The postwar growth of jewelry in the United States was supported by the role that jewelry-making techniques, excellent for strengthening hand and arm muscles and fostering eye-hand coordination, played in physical therapy programs for returning veterans of the Second World War. The War Veterans' Art Center at the Museum of Modern Art, led by Victor D'Amico, the School for American Craftsman, founded by Eileen Osborne Webb, and the workshops run by Margret Craver in New York City, sponsored by Handy and Harman Precious Metal Refiners, all addressed the needs of returning American servicemen, while the GI Bill of Rights offered free college tuition for veterans, many of whom studied craft.[25][clarification needed] As Kelly L'Ecuyer suggests, "In addition to individual creativity, the proliferation of craft-based education and therapy for soldiers and veterans in the United States during and after the war provided an extraordinary stimulus for all studio crafts, but especially jewelry and metalsmithing.
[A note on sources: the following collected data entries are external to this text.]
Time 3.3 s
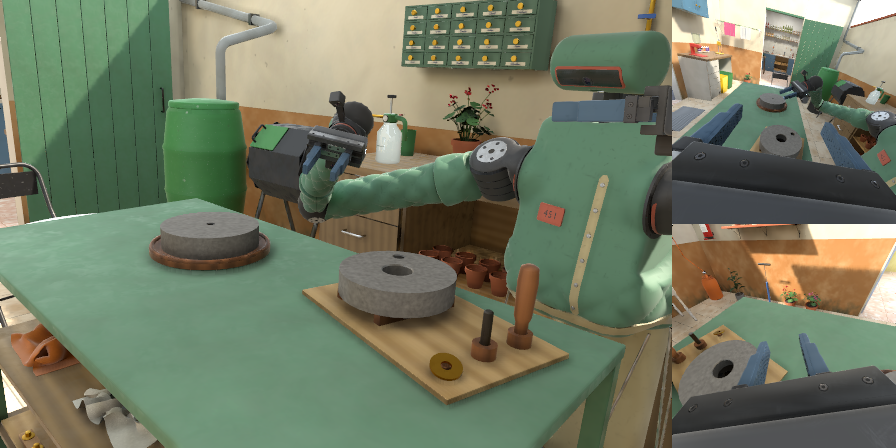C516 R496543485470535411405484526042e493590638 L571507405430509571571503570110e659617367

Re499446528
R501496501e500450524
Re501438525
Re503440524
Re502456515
Public and private resources devoted to veterans' craft programs planted the seeds for longer-lasting educational structures and engenered broad interest in craft as a creative, fulfilling lifestyle."[26][clarification needed]
By the early 1960s, the graduates of these programs were not only challenging the conventional ideas of jewelry, but teaching a new generation of American jewelers in the new university programs in jewelry and metalsmithing courses that were established during this decade. Teachers such as Arline Fisch, Stanley Lechtzin, Olaf Skoogfors, Romona Solberg and Richard Reinhardt produced students such as Gary Griffin, William Harper, Eleanor Moty, Louis Mueller and Albert Paley, who would have a huge impact on the development of American art jewelry.[27]
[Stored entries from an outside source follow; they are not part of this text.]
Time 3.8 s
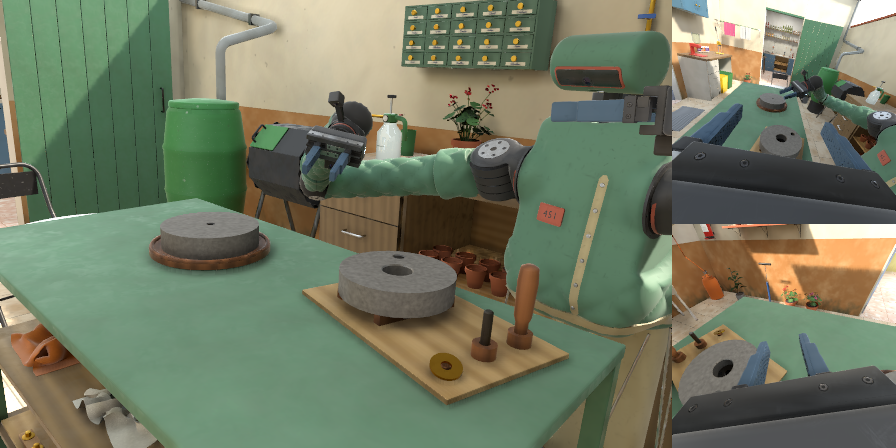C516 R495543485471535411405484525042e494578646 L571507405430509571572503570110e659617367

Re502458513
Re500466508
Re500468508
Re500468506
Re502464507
In the 1960s and 1970s the German government and commercial jewelry industry decided to foster and heavily support modern jewelry designers, thus creating a new marketplace. They focused in particular on combining contemporary design with their traditions of goldsmithing and jewelry making. The first gallery for art jewelry only, "Orfevre", opened in Duesseldorf, Germany, in 1965. At present, art jewelry is no longer a niche market, and many designers are sold in regular jewelry stores.

Exhibitions

The acceptance of jewelry as art[28] was fostered in the United States very quickly after World War II by major museums such as the Museum of Modern Art in New York and the Walker Art Center in Minneapolis, each of which held major shows of art jewelry in the 1940s. The Museum of Arts and Design formerly The American Craft Museum, started their collection in 1958 with pieces dating from the 1940s. Other museums whose collections include work by contemporary (American) jewelry designers include: the Cleveland Museum of Art, The Corning Museum of Glass, the Mint Museum of Craft & Design in Charlotte, NC, the Museum of Fine Arts, Boston, the Museum of Fine Arts, Houston, and the Renwick Gallery of the Smithsonian museum.
Some famous artists who created art jewelry in the past were Calder, Picasso, Man Ray, Meret Oppenheim, Dalí and Nevelson. Some of which represented at Sculpture to Wear Gallery in New York City which closed in 1977.
Artwear Gallery owned by Robert Lee Morris continued in this endeavor to showcase jewelry as an art form.
A collection of art jewelry can be found at the Schmuckmuseum in Pforzheim, Germany.